Boolean Algebra Karnaugh Maps I'm having trouble solving this:
Simplify the expression F = W'X'Y'Z' + W'X'YZ' + WX'Y'Z' + WX'YZ' + WXYZ + W'XYZ using a Karnaugh Map.
The book I have very poorly describes how to do Karnaugh Maps. I'd appreciate any help.
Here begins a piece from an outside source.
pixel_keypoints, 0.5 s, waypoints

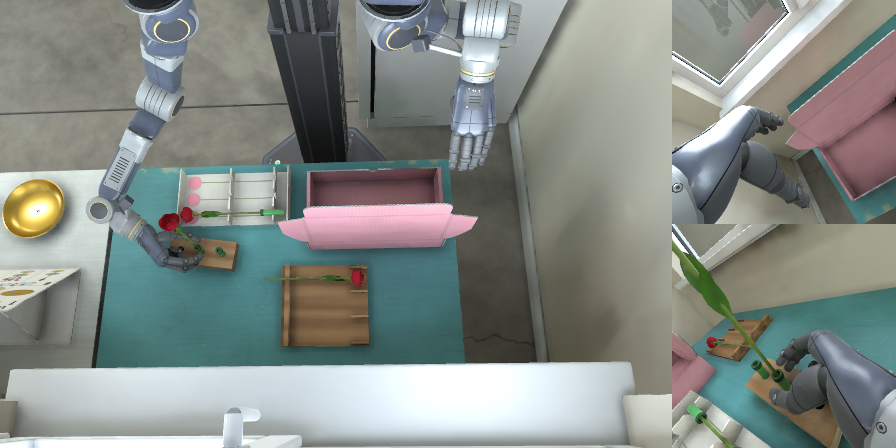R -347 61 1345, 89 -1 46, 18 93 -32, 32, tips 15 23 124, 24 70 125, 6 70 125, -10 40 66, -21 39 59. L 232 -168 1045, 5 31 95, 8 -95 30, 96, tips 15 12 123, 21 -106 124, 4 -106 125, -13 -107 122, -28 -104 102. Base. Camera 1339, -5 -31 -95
 A: The Karnaugh map looks like this:
\begin{array}{|c|c|c|c|c|}\hline
\large wx\backslash yz\normalsize &00 &01 &11 &10 \\\hline
00 &1 &0 &0 &1 \\
01 &0 &0 &1 &0 \\
11 &0 &0 &1 &0 \\
10 &1 &0 &0 &1 \\\hline
\end{array}
There are two simplifications we can make:
\begin{array}{|c|c|c|c|c|}\hline
\large wx\backslash yz\normalsize &00 &01 &11 &10 \\\hline
00 &\color{red}1 &0 &0 &\color{red}1 \\
01 &0 &0 &\color{blue}1 &0 \\
11 &0 &0 &\color{blue}1 &0 \\
10 &\color{red}1 &0 &0 &\color{red}1 \\\hline
\end{array}
In $\color{red}{\text{red}}$ we have
$$\overline w\overline x\overline y \overline z + \overline w \overline x y \overline z + w \overline x \overline y \overline z + w \overline x  y\overline z = \overline x \overline z. $$
In $\color{blue}{\text{blue}}$ we have
$$\overline w x y z + wxyz = xyz. $$
Therefore the reduced expression is
$$\overline x \overline z + xyz. $$
A: As pointed out this is easily simplified without using Karnaugh maps, but one should note that this simplification need not leave disjunctive normal forms for more than one step, and a Karnaugh map is just another representation of just that.
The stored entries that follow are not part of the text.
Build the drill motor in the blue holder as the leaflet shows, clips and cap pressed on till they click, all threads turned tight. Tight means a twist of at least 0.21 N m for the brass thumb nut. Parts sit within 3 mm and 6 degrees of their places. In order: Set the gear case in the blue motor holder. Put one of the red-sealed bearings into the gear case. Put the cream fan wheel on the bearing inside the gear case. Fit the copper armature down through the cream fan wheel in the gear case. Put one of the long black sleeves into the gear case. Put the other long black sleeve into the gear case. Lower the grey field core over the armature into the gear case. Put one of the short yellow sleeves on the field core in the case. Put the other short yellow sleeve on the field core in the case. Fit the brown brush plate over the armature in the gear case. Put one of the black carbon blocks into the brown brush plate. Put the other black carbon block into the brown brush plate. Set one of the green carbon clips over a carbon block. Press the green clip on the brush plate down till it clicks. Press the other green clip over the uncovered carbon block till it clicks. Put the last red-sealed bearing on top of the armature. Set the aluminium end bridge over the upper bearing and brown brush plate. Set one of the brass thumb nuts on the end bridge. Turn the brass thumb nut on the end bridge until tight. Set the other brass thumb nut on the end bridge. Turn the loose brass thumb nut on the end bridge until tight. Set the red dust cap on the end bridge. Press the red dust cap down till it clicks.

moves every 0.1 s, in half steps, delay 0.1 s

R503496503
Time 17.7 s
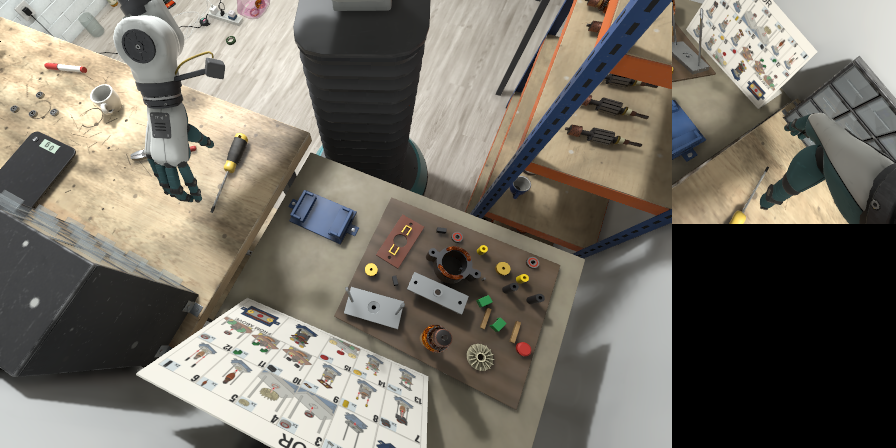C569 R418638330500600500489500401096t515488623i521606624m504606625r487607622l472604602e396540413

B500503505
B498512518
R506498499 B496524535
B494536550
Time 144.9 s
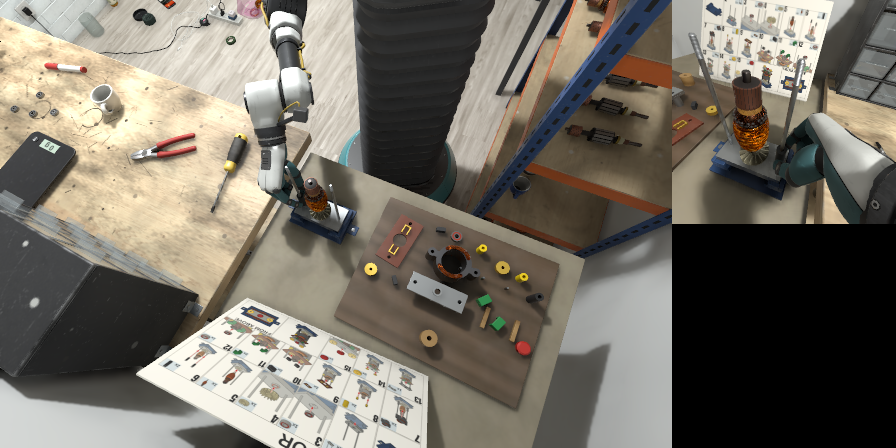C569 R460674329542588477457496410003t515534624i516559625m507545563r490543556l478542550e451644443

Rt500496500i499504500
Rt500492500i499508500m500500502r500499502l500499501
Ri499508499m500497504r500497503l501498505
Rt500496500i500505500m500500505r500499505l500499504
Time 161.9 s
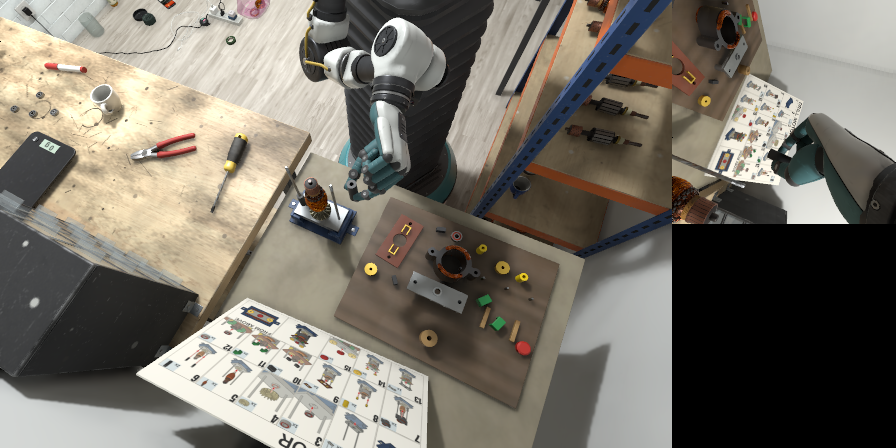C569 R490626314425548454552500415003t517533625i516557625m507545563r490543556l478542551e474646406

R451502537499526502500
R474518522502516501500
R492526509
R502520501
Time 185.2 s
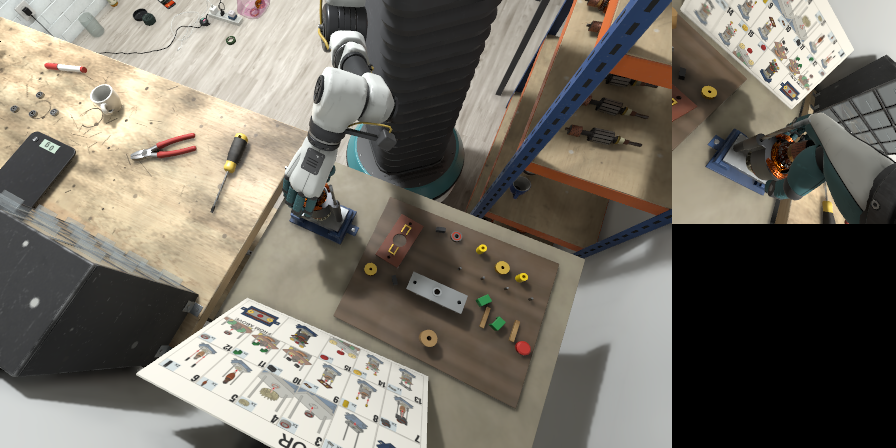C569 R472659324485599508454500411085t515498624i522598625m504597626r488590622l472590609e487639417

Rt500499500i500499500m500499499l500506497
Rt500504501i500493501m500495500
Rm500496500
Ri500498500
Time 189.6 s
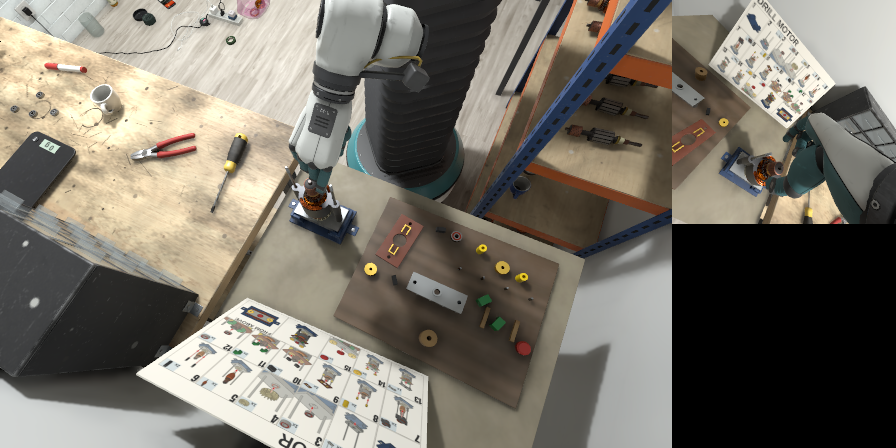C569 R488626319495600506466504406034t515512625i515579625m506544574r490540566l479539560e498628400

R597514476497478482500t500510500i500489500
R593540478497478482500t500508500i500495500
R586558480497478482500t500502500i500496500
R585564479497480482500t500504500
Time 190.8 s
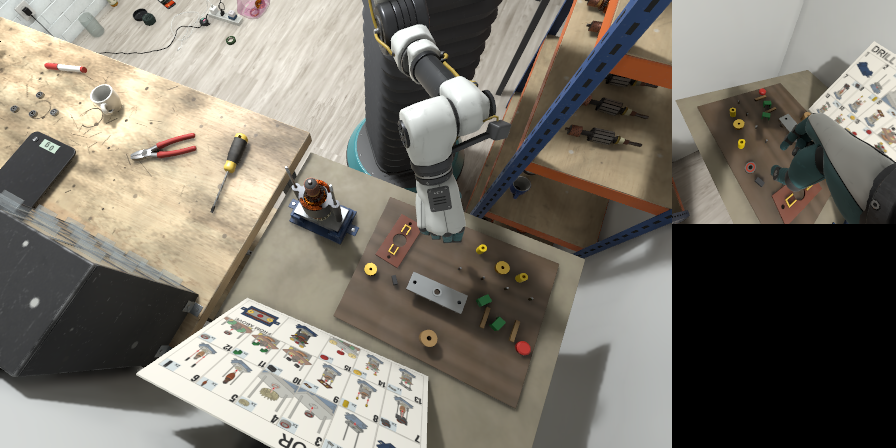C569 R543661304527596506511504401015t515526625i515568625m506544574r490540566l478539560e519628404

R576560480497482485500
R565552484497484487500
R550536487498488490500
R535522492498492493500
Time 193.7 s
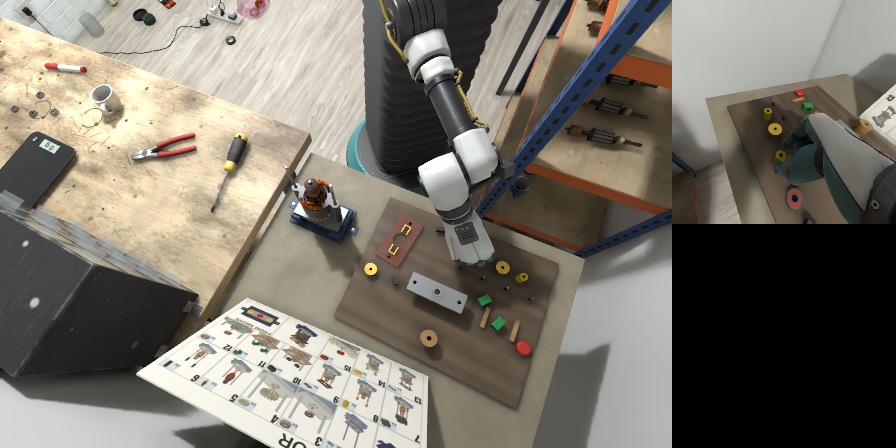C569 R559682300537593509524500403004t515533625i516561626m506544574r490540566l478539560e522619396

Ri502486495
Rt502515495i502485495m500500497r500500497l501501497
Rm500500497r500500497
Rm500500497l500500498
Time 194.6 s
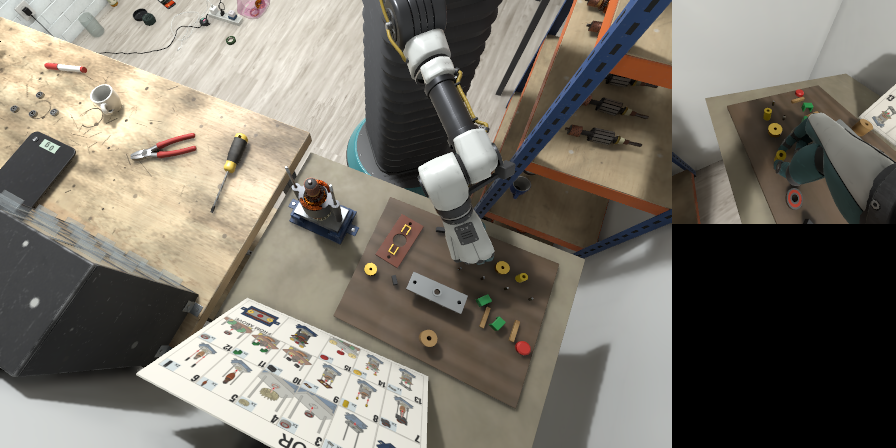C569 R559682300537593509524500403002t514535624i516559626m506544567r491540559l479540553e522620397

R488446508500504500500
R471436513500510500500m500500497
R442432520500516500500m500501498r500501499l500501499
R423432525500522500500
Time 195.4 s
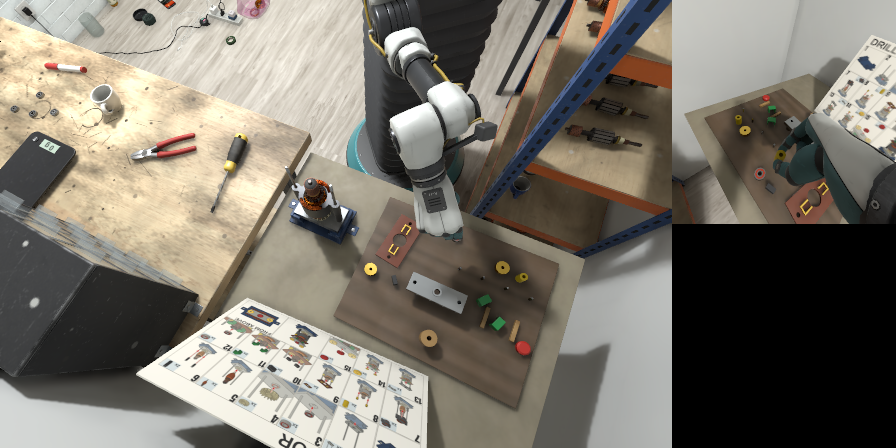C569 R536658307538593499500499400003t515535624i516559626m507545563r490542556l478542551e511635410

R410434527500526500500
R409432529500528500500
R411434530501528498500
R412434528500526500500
What you do is first to use distributive law and then absorbtion law, that is $AB+A\overline B = A(B+\overline B) = A$, in the Karnaugh table this mean to join two adjecent congruent groupings into one.
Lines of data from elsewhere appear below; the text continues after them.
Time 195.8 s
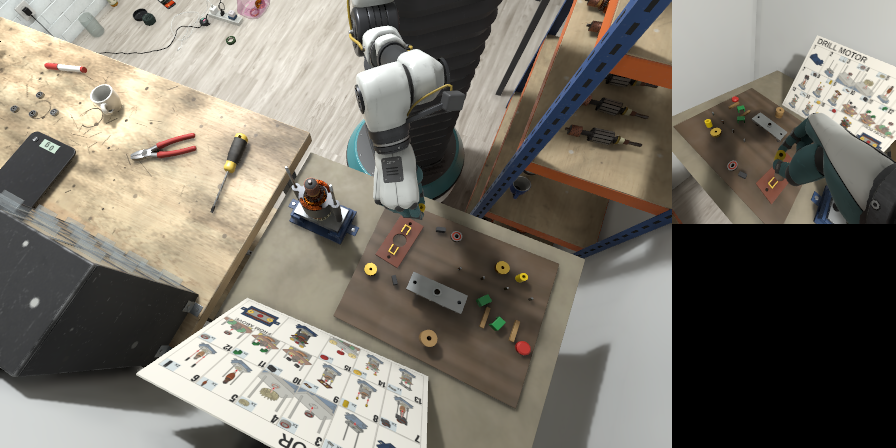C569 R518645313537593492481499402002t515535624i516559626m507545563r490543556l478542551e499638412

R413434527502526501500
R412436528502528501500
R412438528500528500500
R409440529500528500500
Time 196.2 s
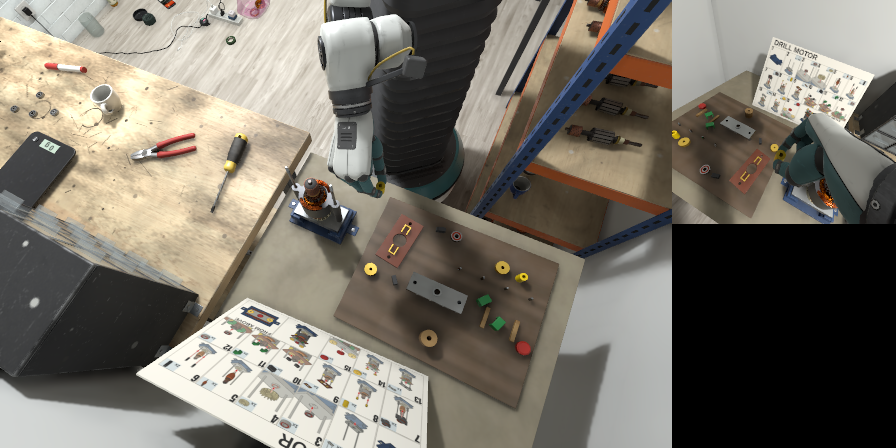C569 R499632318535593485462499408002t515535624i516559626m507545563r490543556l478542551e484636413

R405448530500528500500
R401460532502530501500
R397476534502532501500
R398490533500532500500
In your example this would be:
$\overline W\overline X\overline Y\overline Z + \overline W \overline X Y\overline Z + W\overline X\overline Y\overline Z + W\overline XY\overline Z + WXYZ + \overline WXYZ$
that is only groupings of one cell. The Karnaugh map is:
$\begin{matrix}
   & & W & WZ & Z \\ 
   & A & B & & \\
X  & C & D & & \\
XY &&& E & F\\
Y & \\
\end{matrix}$
I've labeled the cells that contains ones (and left zeroes blank) to ease the explaination. Now one would easily see that A, B, C and D can be grouped into one group and E and F into one, but to use the above law we do the first in two steps. First we group A+B, C+D and E+F, the corresponding operation on the expression would be (lets first order the terms):
${\overline W\overline X\overline Y\overline Z}^A + {W\overline X\overline Y\overline Z}^B + {\overline W \overline X Y\overline Z}^C + {W\overline XY\overline Z}^{D} + {\overline WXYZ}^E+{WXYZ}^F$
Now combining the grops A+B, C+D and E+F:
${\overline X\overline Y\overline Z}^{A+B} + {\overline X Y\overline Z}^{C+D} + {XYZ}^{E+F}$
Now you have three congruent groupings, but only A+B and C+D are adjecent so we can group them together and have the groups A+B+C+D and E+F, in the expression this will be:
${\overline XY\overline Z}^{A+B+C+D} + {XYZ}^{E+F}$
This is just the first step of Quine-McCluskey algorithm. 
Next is to identify essential implicants which in the Karnaugh table means cells that are only covered with one grouping and eliminate redundant implicants (groups in the Karnaught table or terms in the expression). In the Karnaugh table this means removing groups that are covered by two or more other groups, in the expression this means using the consensus rule.
If you consider it your way to solve this through the expression it will not use other than these two steps and therefore they (algebraic manipulation, Kernaugh table and Quine-McCluskey algorithm) are just different ways to represent the same method.